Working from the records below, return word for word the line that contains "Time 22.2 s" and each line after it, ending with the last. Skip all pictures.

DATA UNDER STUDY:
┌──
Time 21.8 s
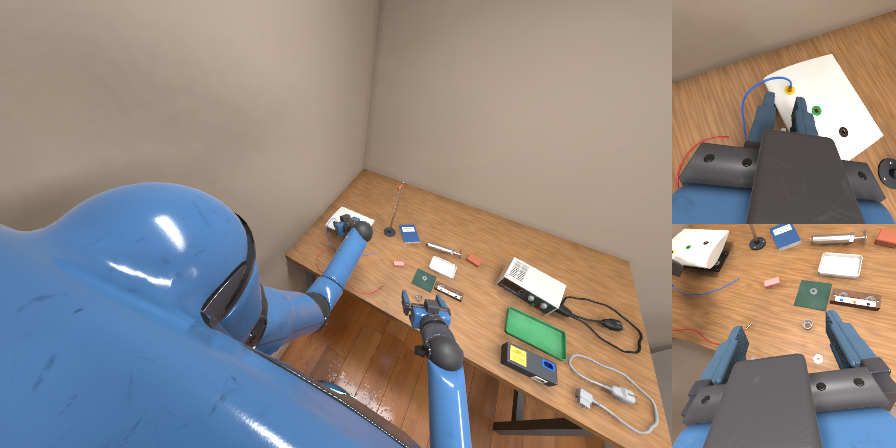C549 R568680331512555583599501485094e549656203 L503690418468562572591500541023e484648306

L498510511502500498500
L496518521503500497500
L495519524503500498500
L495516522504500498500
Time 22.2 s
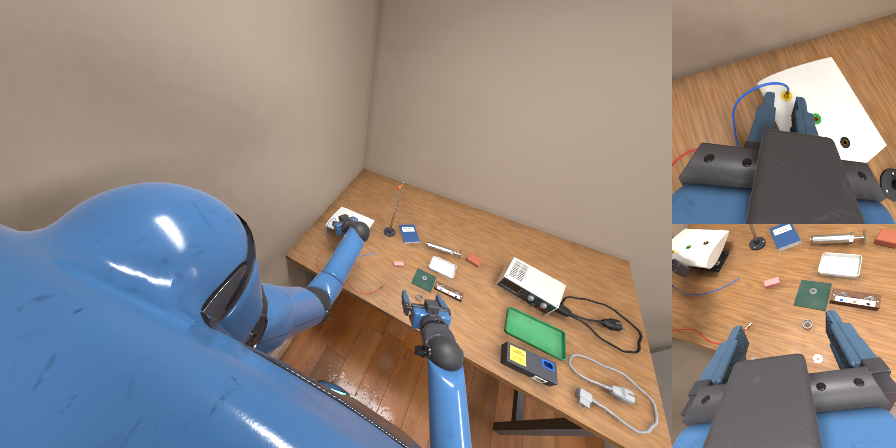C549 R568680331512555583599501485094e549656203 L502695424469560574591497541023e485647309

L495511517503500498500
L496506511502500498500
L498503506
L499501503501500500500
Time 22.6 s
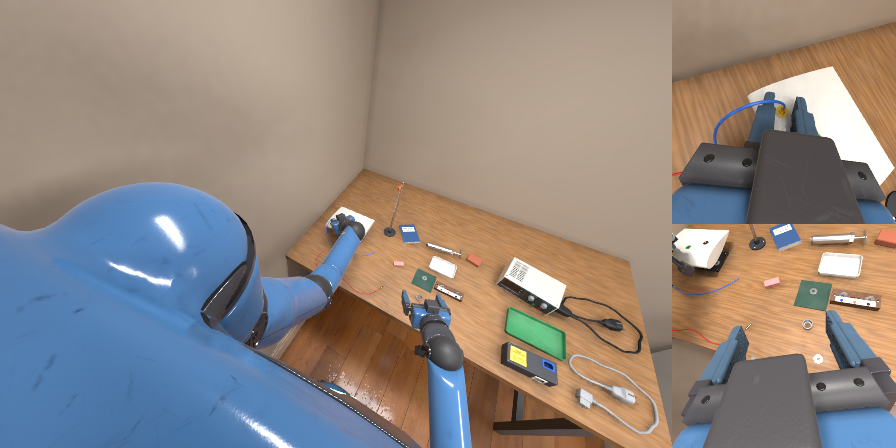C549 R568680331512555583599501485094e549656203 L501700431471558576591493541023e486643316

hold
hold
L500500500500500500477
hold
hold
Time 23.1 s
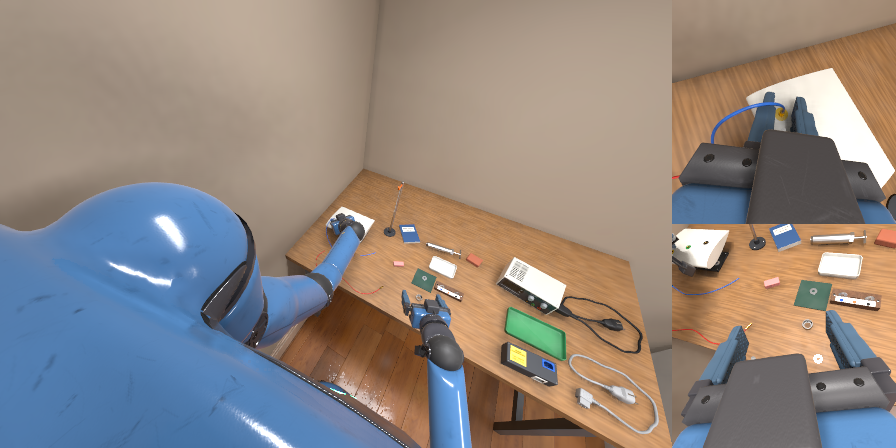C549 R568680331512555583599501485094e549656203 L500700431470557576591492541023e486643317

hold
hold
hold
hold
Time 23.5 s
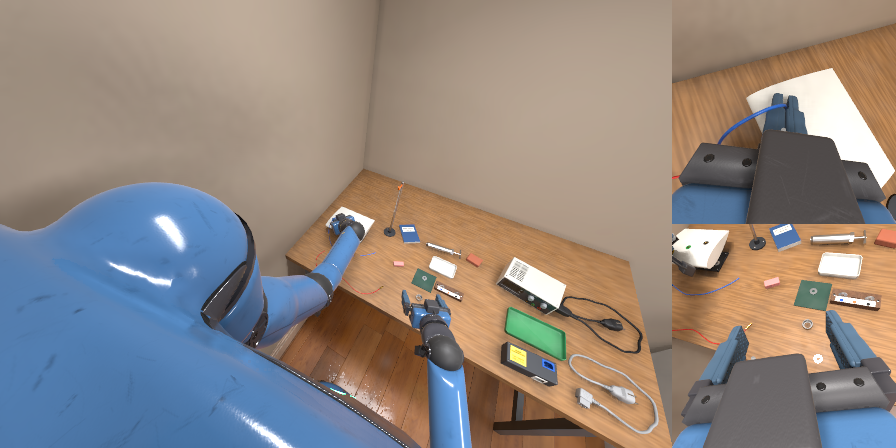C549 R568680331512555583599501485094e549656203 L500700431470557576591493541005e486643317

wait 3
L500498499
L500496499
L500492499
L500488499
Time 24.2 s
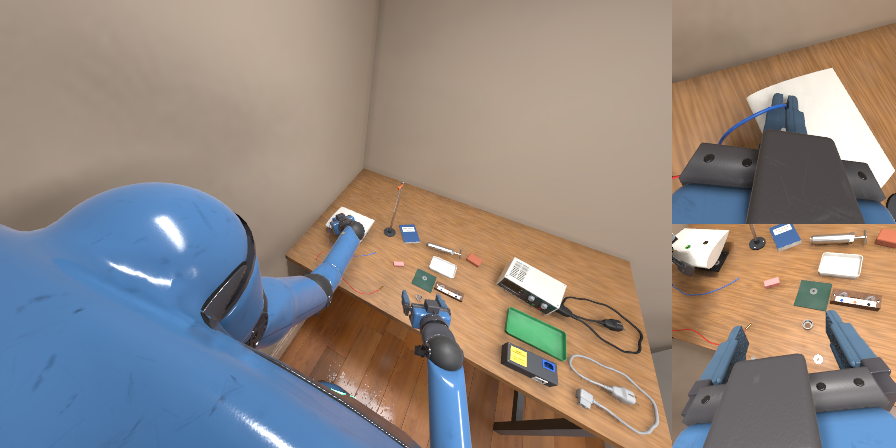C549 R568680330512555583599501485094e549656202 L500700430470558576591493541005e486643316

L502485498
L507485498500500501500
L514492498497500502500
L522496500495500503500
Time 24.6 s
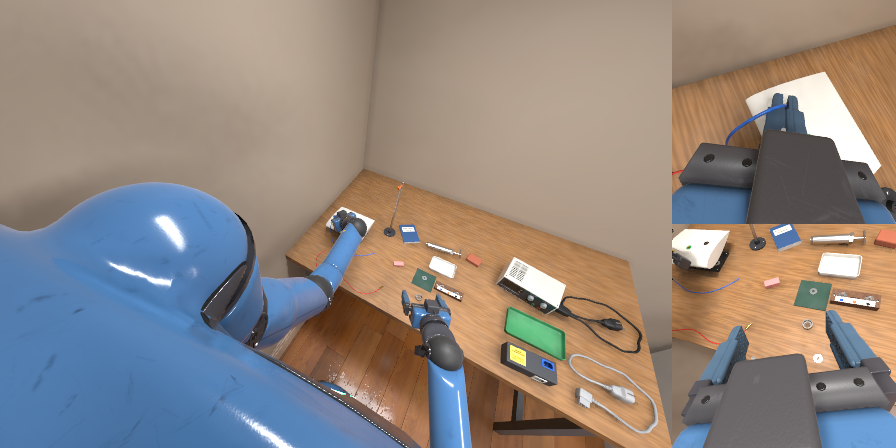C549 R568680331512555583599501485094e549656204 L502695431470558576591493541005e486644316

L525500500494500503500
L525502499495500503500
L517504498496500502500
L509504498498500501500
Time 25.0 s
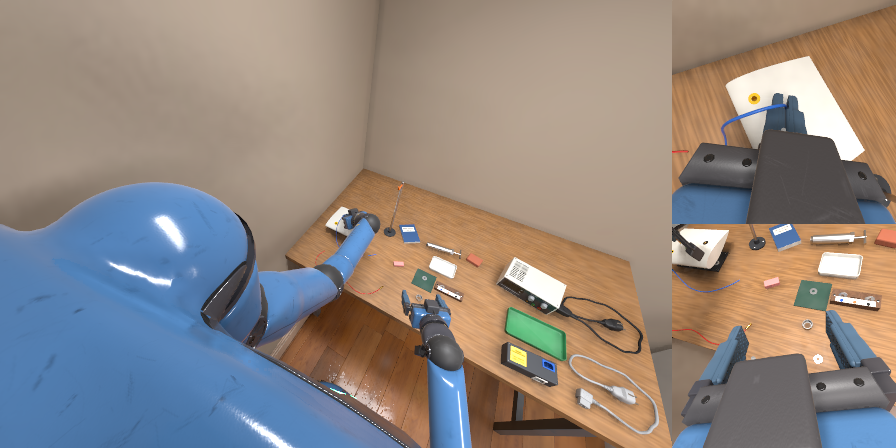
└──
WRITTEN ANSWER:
Time 22.2 s
C549 R568680331512555583599501485094e549656203 L502695424469560574591497541023e485647309

L495511517503500498500
L496506511502500498500
L498503506
L499501503501500500500
Time 22.6 s
C549 R568680331512555583599501485094e549656203 L501700431471558576591493541023e486643316

hold
hold
L500500500500500500477
hold
hold
Time 23.1 s
C549 R568680331512555583599501485094e549656203 L500700431470557576591492541023e486643317

hold
hold
hold
hold
Time 23.5 s
C549 R568680331512555583599501485094e549656203 L500700431470557576591493541005e486643317

wait 3
L500498499
L500496499
L500492499
L500488499
Time 24.2 s
C549 R568680330512555583599501485094e549656202 L500700430470558576591493541005e486643316

L502485498
L507485498500500501500
L514492498497500502500
L522496500495500503500
Time 24.6 s
C549 R568680331512555583599501485094e549656204 L502695431470558576591493541005e486644316

L525500500494500503500
L525502499495500503500
L517504498496500502500
L509504498498500501500
Time 25.0 s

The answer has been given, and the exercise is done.